Gak muluk-muluk, Janu gak berharap bisa kuliah. Dia bisa sekolah menengah atas saja dia sudah sangat bersyukur. Janu sadar siapa dirinya, dia hanyalah anak seorang ibu tunggal. Ayah Janu meninggal karena kecelakaan kerja. Saat itu Janu masih SD, setelah ayahnya meninggal Ibu tidak pernah menikah lagi. Ibu memilih hidup sendiri membesarkan anak-anaknya tanpa dukungan seorang kepala rumah tangga.

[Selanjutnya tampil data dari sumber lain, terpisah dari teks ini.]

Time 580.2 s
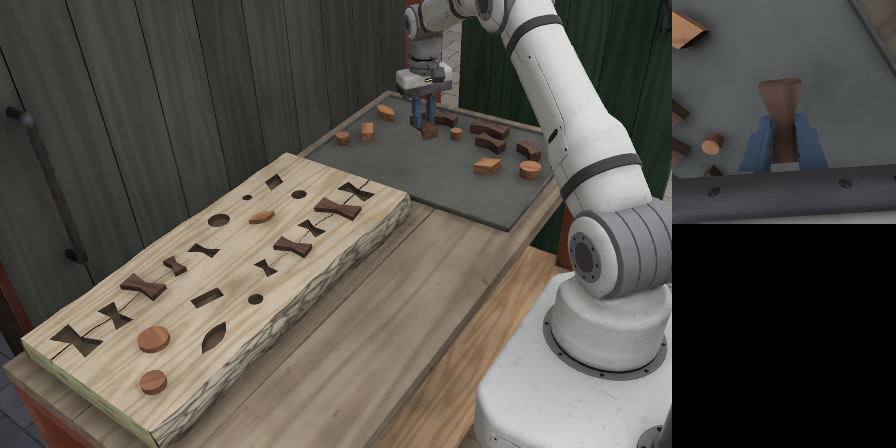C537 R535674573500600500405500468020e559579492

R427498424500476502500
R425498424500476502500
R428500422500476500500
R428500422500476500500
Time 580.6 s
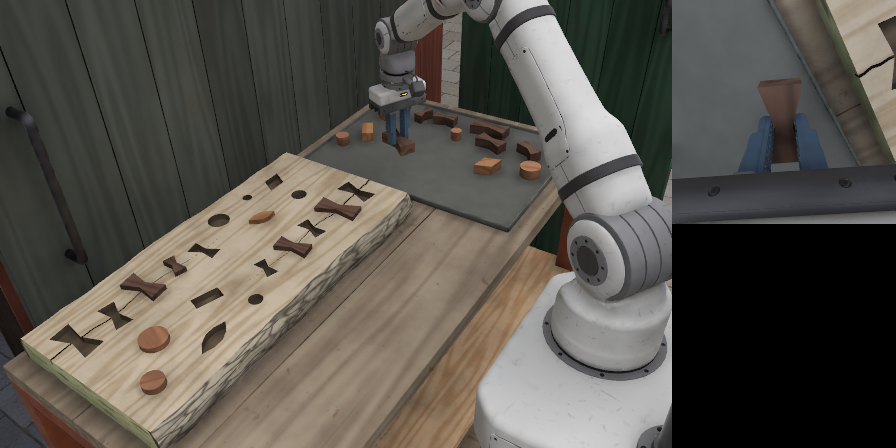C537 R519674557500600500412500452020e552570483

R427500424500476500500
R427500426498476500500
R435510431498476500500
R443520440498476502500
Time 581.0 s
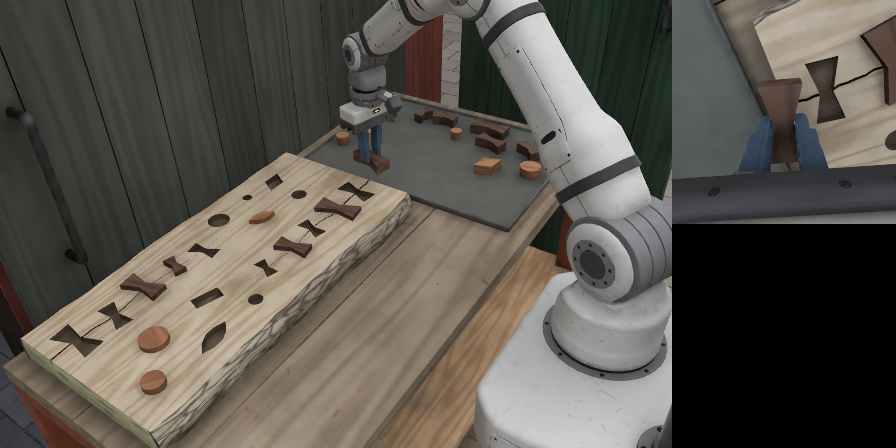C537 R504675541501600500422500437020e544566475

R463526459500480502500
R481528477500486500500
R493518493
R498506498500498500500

Untuk memenuhi kebutuhan sehari hari Ibu jualan makanan di depan teras rumah mereka di kampung. Warung kecil yang hanya jualan nasi uduk, gorengan dan makanan lainnya. Walau untung tak seberapa namun cukup untuk biaya makan mereka sejauh ini. Cukup untuk makan namun belum tentu cukup untuk biaya hidup yang lain.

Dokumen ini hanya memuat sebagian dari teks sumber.